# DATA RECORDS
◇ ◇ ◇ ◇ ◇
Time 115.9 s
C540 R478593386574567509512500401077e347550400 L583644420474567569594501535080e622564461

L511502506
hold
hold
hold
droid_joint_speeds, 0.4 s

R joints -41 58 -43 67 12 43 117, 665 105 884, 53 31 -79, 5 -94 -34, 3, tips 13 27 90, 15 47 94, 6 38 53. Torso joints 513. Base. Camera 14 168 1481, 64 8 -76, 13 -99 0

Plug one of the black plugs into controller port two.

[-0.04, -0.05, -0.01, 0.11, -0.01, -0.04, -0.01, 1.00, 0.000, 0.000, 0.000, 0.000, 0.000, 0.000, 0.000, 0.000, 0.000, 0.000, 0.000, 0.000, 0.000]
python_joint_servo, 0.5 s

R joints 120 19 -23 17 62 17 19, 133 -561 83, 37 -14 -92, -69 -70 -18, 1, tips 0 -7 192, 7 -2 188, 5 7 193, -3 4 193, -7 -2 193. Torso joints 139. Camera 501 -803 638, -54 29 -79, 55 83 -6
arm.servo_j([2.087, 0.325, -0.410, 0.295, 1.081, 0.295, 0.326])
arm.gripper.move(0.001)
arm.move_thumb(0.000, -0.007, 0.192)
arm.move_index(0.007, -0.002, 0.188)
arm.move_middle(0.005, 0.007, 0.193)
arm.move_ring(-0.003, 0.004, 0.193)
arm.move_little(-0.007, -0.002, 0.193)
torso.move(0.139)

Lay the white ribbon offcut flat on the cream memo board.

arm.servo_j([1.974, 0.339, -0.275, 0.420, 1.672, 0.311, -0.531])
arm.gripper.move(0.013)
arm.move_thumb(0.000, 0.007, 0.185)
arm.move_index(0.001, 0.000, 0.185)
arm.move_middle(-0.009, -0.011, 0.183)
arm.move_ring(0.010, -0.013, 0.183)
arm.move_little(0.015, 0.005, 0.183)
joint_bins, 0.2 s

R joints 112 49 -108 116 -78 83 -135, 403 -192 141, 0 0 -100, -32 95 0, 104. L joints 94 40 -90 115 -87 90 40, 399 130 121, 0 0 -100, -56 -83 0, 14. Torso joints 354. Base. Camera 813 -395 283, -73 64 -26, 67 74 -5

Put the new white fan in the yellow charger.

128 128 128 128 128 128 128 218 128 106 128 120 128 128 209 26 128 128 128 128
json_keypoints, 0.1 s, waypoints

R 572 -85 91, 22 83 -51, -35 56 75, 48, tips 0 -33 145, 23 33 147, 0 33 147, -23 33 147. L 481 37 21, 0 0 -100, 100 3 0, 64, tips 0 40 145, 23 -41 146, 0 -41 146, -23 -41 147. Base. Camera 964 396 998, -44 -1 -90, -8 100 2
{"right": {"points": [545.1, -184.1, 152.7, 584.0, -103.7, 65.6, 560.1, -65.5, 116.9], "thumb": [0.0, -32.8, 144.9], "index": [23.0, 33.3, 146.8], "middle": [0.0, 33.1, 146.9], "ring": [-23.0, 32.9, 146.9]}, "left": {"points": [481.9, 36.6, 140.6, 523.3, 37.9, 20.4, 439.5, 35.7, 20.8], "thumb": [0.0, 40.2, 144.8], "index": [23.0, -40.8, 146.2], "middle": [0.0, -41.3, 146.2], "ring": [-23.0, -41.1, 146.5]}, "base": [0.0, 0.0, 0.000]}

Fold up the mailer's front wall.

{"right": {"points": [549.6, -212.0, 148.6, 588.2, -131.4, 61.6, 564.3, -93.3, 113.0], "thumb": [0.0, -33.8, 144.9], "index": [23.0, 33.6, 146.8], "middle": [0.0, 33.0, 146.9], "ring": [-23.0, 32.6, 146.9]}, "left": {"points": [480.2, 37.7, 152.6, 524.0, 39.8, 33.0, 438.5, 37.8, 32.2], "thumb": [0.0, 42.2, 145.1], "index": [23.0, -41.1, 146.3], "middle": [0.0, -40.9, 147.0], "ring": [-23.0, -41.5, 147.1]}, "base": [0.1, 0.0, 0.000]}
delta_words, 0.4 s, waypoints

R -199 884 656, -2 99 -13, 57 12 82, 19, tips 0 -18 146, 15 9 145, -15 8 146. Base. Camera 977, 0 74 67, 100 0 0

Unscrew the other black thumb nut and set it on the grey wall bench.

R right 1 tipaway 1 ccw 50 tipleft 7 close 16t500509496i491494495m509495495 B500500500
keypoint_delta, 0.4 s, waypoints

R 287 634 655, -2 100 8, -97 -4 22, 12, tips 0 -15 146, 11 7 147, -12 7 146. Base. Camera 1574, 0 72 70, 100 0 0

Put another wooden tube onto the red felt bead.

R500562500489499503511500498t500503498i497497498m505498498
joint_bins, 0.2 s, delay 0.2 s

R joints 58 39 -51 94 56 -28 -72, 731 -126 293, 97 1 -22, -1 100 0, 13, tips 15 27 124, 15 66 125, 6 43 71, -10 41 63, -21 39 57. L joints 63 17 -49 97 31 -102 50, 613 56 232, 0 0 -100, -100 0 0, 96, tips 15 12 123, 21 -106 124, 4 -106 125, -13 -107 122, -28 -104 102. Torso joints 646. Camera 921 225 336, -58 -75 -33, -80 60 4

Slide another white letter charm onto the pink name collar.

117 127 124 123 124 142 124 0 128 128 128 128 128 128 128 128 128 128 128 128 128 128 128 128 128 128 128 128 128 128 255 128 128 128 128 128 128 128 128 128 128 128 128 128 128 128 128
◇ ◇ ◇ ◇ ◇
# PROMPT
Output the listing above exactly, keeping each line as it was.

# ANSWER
Time 115.9 s
C540 R478593386574567509512500401077e347550400 L583644420474567569594501535080e622564461

L511502506
hold
hold
hold
droid_joint_speeds, 0.4 s

R joints -41 58 -43 67 12 43 117, 665 105 884, 53 31 -79, 5 -94 -34, 3, tips 13 27 90, 15 47 94, 6 38 53. Torso joints 513. Base. Camera 14 168 1481, 64 8 -76, 13 -99 0

Plug one of the black plugs into controller port two.

[-0.04, -0.05, -0.01, 0.11, -0.01, -0.04, -0.01, 1.00, 0.000, 0.000, 0.000, 0.000, 0.000, 0.000, 0.000, 0.000, 0.000, 0.000, 0.000, 0.000, 0.000]
python_joint_servo, 0.5 s

R joints 120 19 -23 17 62 17 19, 133 -561 83, 37 -14 -92, -69 -70 -18, 1, tips 0 -7 192, 7 -2 188, 5 7 193, -3 4 193, -7 -2 193. Torso joints 139. Camera 501 -803 638, -54 29 -79, 55 83 -6
arm.servo_j([2.087, 0.325, -0.410, 0.295, 1.081, 0.295, 0.326])
arm.gripper.move(0.001)
arm.move_thumb(0.000, -0.007, 0.192)
arm.move_index(0.007, -0.002, 0.188)
arm.move_middle(0.005, 0.007, 0.193)
arm.move_ring(-0.003, 0.004, 0.193)
arm.move_little(-0.007, -0.002, 0.193)
torso.move(0.139)

Lay the white ribbon offcut flat on the cream memo board.

arm.servo_j([1.974, 0.339, -0.275, 0.420, 1.672, 0.311, -0.531])
arm.gripper.move(0.013)
arm.move_thumb(0.000, 0.007, 0.185)
arm.move_index(0.001, 0.000, 0.185)
arm.move_middle(-0.009, -0.011, 0.183)
arm.move_ring(0.010, -0.013, 0.183)
arm.move_little(0.015, 0.005, 0.183)
joint_bins, 0.2 s

R joints 112 49 -108 116 -78 83 -135, 403 -192 141, 0 0 -100, -32 95 0, 104. L joints 94 40 -90 115 -87 90 40, 399 130 121, 0 0 -100, -56 -83 0, 14. Torso joints 354. Base. Camera 813 -395 283, -73 64 -26, 67 74 -5

Put the new white fan in the yellow charger.

128 128 128 128 128 128 128 218 128 106 128 120 128 128 209 26 128 128 128 128
json_keypoints, 0.1 s, waypoints

R 572 -85 91, 22 83 -51, -35 56 75, 48, tips 0 -33 145, 23 33 147, 0 33 147, -23 33 147. L 481 37 21, 0 0 -100, 100 3 0, 64, tips 0 40 145, 23 -41 146, 0 -41 146, -23 -41 147. Base. Camera 964 396 998, -44 -1 -90, -8 100 2
{"right": {"points": [545.1, -184.1, 152.7, 584.0, -103.7, 65.6, 560.1, -65.5, 116.9], "thumb": [0.0, -32.8, 144.9], "index": [23.0, 33.3, 146.8], "middle": [0.0, 33.1, 146.9], "ring": [-23.0, 32.9, 146.9]}, "left": {"points": [481.9, 36.6, 140.6, 523.3, 37.9, 20.4, 439.5, 35.7, 20.8], "thumb": [0.0, 40.2, 144.8], "index": [23.0, -40.8, 146.2], "middle": [0.0, -41.3, 146.2], "ring": [-23.0, -41.1, 146.5]}, "base": [0.0, 0.0, 0.000]}

Fold up the mailer's front wall.

{"right": {"points": [549.6, -212.0, 148.6, 588.2, -131.4, 61.6, 564.3, -93.3, 113.0], "thumb": [0.0, -33.8, 144.9], "index": [23.0, 33.6, 146.8], "middle": [0.0, 33.0, 146.9], "ring": [-23.0, 32.6, 146.9]}, "left": {"points": [480.2, 37.7, 152.6, 524.0, 39.8, 33.0, 438.5, 37.8, 32.2], "thumb": [0.0, 42.2, 145.1], "index": [23.0, -41.1, 146.3], "middle": [0.0, -40.9, 147.0], "ring": [-23.0, -41.5, 147.1]}, "base": [0.1, 0.0, 0.000]}
delta_words, 0.4 s, waypoints

R -199 884 656, -2 99 -13, 57 12 82, 19, tips 0 -18 146, 15 9 145, -15 8 146. Base. Camera 977, 0 74 67, 100 0 0

Unscrew the other black thumb nut and set it on the grey wall bench.

R right 1 tipaway 1 ccw 50 tipleft 7 close 16t500509496i491494495m509495495 B500500500
keypoint_delta, 0.4 s, waypoints

R 287 634 655, -2 100 8, -97 -4 22, 12, tips 0 -15 146, 11 7 147, -12 7 146. Base. Camera 1574, 0 72 70, 100 0 0

Put another wooden tube onto the red felt bead.

R500562500489499503511500498t500503498i497497498m505498498
joint_bins, 0.2 s, delay 0.2 s

R joints 58 39 -51 94 56 -28 -72, 731 -126 293, 97 1 -22, -1 100 0, 13, tips 15 27 124, 15 66 125, 6 43 71, -10 41 63, -21 39 57. L joints 63 17 -49 97 31 -102 50, 613 56 232, 0 0 -100, -100 0 0, 96, tips 15 12 123, 21 -106 124, 4 -106 125, -13 -107 122, -28 -104 102. Torso joints 646. Camera 921 225 336, -58 -75 -33, -80 60 4

Slide another white letter charm onto the pink name collar.

117 127 124 123 124 142 124 0 128 128 128 128 128 128 128 128 128 128 128 128 128 128 128 128 128 128 128 128 128 128 255 128 128 128 128 128 128 128 128 128 128 128 128 128 128 128 128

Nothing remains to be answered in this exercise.